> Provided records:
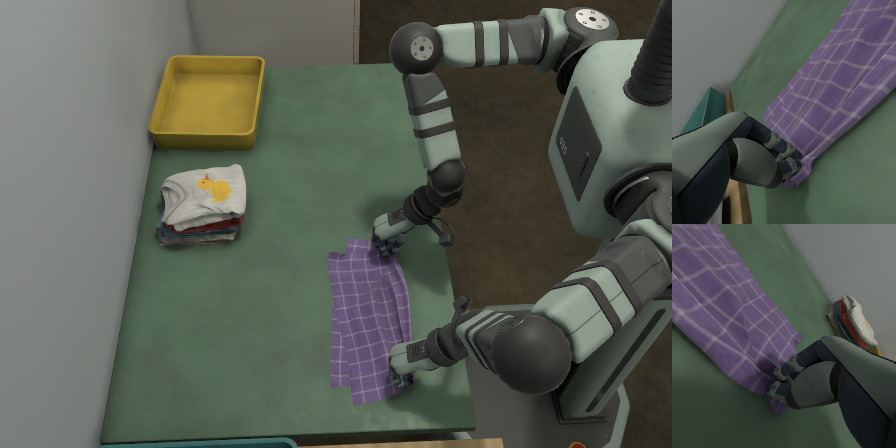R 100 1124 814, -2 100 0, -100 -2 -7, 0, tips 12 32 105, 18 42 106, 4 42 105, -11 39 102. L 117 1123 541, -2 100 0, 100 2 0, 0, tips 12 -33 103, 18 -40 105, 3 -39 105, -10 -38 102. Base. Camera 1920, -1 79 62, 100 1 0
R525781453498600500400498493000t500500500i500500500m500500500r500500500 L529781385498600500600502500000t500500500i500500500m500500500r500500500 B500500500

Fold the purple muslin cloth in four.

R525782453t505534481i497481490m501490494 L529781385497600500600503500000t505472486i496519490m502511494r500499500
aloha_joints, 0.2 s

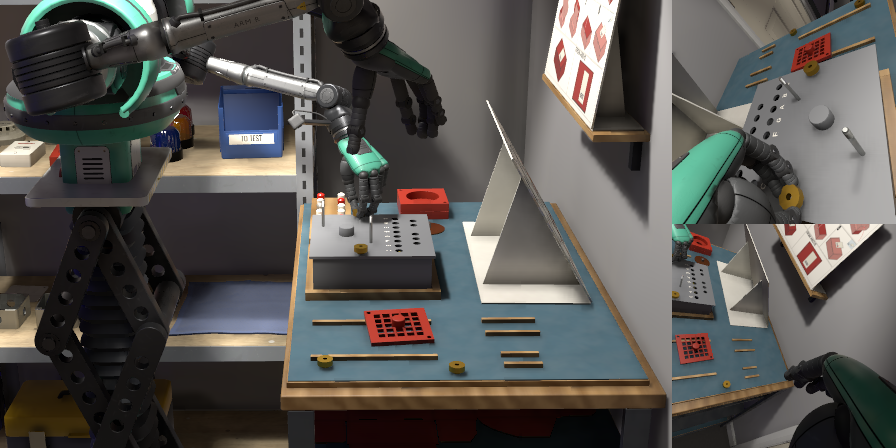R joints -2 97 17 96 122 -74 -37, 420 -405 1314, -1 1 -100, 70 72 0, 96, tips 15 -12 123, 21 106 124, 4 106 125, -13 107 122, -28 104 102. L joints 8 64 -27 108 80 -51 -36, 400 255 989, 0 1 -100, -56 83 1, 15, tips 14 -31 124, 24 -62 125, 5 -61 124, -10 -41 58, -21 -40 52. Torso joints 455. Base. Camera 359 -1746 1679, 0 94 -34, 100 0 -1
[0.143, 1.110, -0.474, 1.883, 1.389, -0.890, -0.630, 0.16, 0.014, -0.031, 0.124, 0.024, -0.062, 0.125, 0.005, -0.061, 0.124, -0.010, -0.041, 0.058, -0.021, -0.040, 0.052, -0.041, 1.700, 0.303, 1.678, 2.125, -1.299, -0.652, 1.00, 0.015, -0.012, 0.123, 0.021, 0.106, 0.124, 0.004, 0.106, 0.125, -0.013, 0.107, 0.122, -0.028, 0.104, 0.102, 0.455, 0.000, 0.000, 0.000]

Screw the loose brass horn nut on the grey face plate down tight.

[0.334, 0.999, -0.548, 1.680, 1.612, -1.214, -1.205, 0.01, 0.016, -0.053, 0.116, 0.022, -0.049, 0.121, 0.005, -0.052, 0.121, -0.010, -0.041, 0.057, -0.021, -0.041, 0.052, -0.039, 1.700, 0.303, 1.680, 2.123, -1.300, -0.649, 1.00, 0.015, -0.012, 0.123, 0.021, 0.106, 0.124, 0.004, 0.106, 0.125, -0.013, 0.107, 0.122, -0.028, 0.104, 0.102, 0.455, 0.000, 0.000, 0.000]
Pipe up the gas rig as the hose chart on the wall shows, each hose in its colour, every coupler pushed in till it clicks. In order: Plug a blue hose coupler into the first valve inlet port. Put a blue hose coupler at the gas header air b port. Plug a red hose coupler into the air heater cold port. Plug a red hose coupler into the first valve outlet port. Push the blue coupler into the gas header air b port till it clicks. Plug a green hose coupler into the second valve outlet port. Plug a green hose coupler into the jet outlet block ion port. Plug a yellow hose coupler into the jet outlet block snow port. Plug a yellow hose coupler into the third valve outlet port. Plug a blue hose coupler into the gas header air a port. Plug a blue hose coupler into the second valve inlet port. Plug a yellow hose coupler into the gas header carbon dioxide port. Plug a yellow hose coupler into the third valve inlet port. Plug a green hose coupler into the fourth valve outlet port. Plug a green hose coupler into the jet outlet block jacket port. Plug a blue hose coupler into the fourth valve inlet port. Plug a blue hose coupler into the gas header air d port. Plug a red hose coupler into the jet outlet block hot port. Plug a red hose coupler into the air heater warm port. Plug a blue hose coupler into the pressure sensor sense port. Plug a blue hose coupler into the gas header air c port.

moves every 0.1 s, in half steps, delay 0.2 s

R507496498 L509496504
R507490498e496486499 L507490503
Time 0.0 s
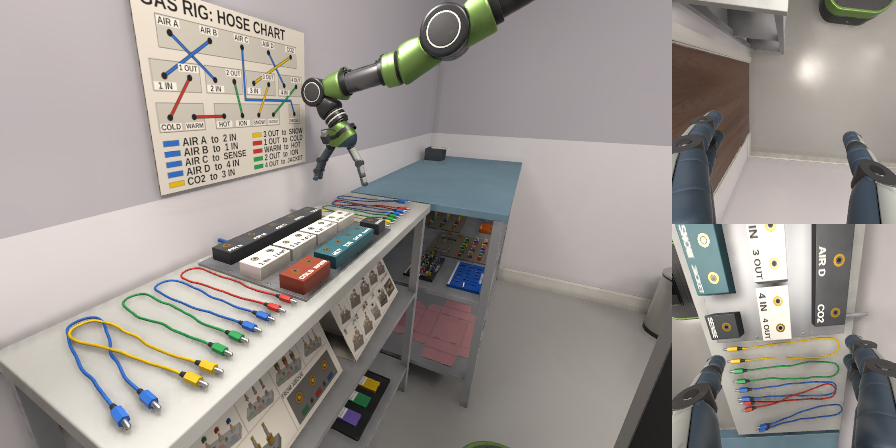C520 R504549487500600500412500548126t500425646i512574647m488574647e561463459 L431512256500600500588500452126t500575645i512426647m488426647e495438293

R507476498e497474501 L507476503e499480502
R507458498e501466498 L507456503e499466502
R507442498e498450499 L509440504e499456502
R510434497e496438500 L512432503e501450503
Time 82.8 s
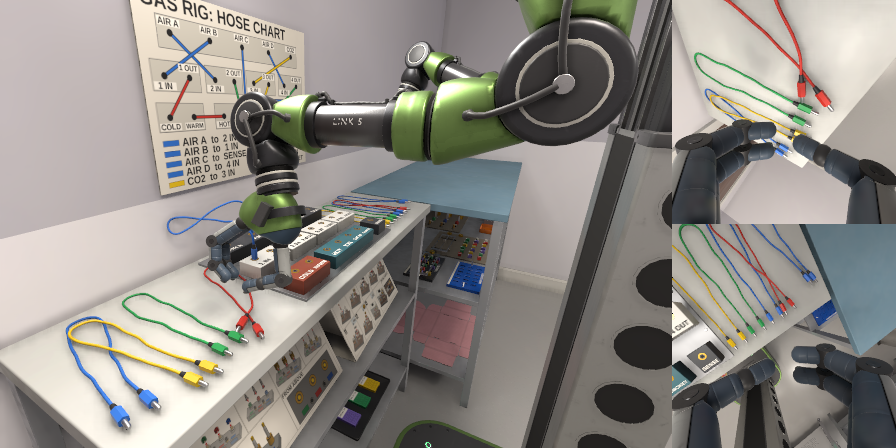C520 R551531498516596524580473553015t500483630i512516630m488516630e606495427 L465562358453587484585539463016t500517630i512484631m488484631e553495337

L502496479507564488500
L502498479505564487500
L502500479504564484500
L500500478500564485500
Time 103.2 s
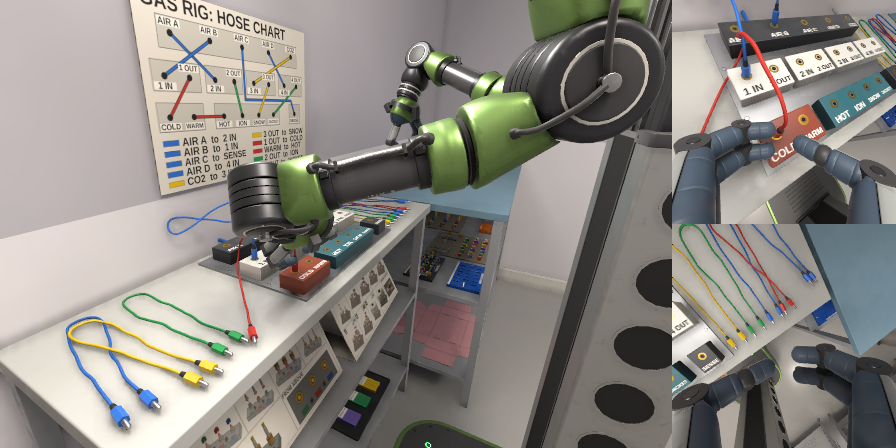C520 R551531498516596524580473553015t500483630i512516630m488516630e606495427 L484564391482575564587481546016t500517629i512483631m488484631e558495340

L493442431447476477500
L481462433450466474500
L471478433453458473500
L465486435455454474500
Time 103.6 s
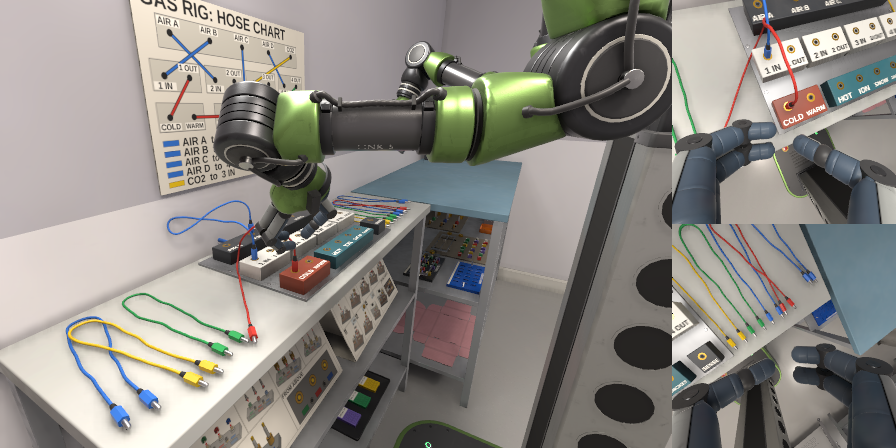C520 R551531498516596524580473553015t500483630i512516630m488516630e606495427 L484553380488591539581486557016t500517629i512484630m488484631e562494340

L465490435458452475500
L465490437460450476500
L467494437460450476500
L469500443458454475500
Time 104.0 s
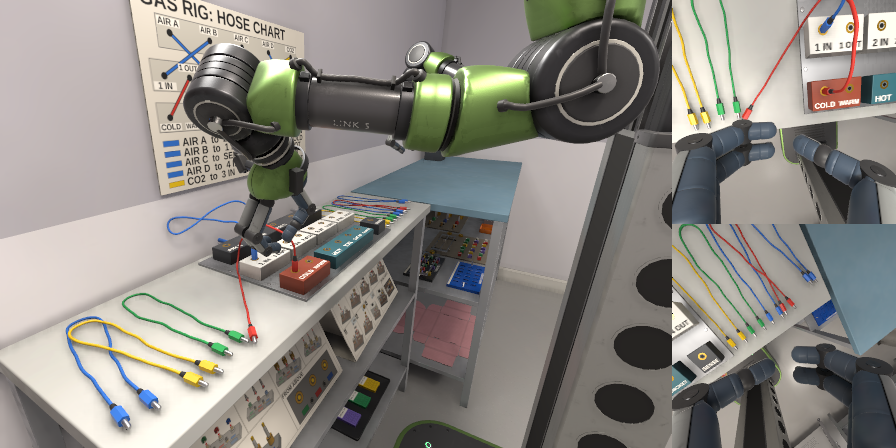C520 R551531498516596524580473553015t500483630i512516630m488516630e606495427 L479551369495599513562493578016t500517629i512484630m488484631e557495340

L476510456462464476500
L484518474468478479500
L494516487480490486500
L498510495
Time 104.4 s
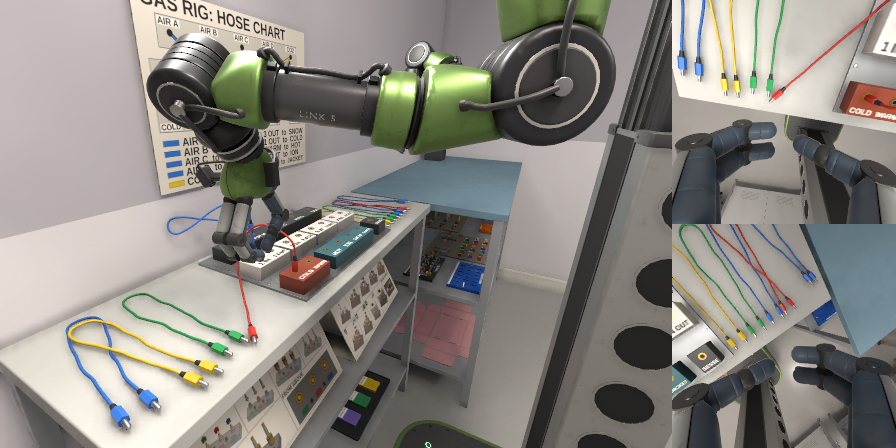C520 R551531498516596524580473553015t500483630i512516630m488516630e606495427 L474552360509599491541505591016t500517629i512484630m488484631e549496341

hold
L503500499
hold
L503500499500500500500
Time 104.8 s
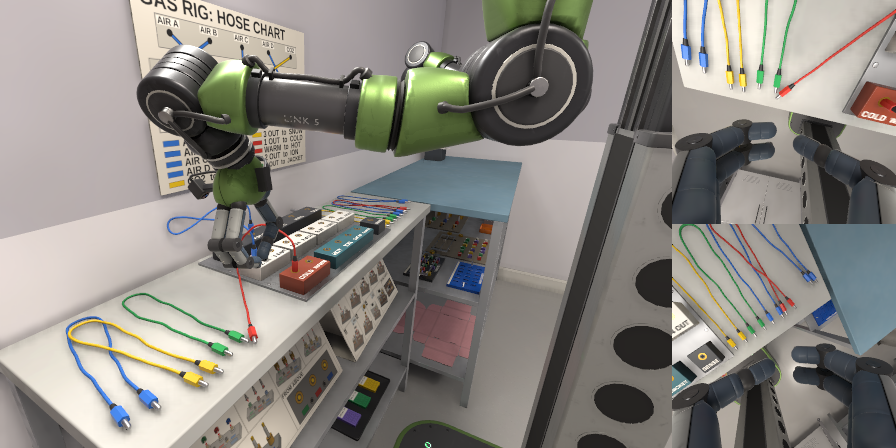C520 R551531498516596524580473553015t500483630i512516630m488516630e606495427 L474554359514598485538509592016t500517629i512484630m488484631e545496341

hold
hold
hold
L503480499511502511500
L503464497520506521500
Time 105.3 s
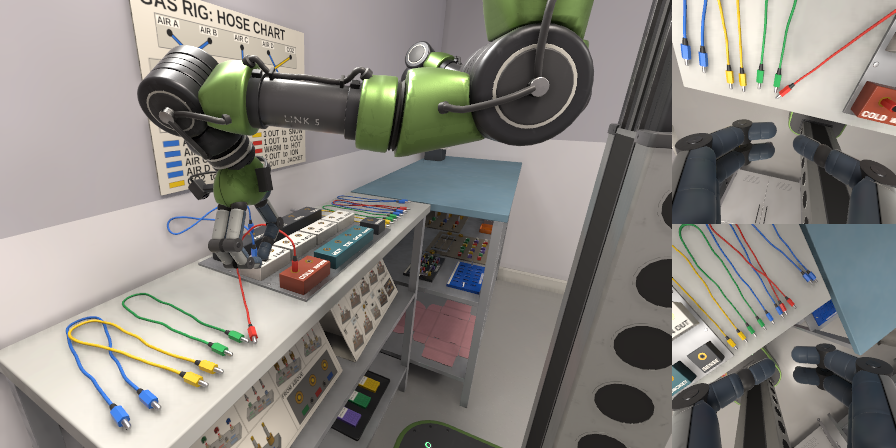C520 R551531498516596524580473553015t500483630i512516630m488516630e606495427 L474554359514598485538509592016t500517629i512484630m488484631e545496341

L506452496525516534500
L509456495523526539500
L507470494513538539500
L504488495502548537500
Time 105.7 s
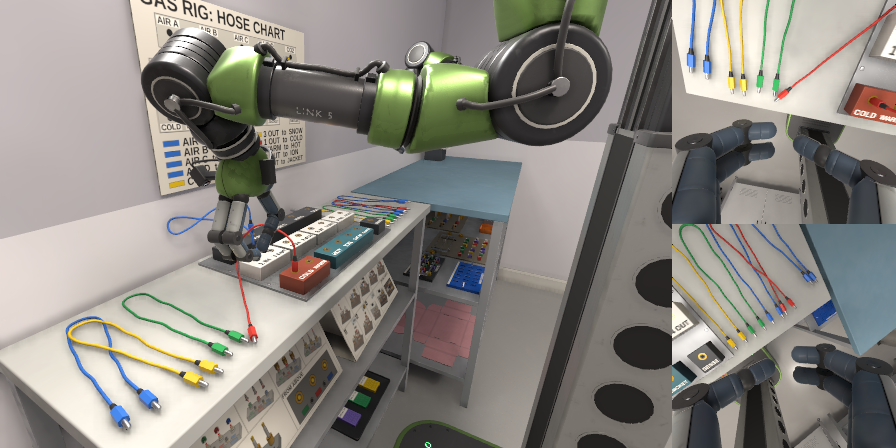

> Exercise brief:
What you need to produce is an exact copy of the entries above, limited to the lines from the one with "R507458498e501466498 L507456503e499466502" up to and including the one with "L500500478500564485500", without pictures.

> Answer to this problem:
R507458498e501466498 L507456503e499466502
R507442498e498450499 L509440504e499456502
R510434497e496438500 L512432503e501450503
Time 82.8 s
C520 R551531498516596524580473553015t500483630i512516630m488516630e606495427 L465562358453587484585539463016t500517630i512484631m488484631e553495337

L502496479507564488500
L502498479505564487500
L502500479504564484500
L500500478500564485500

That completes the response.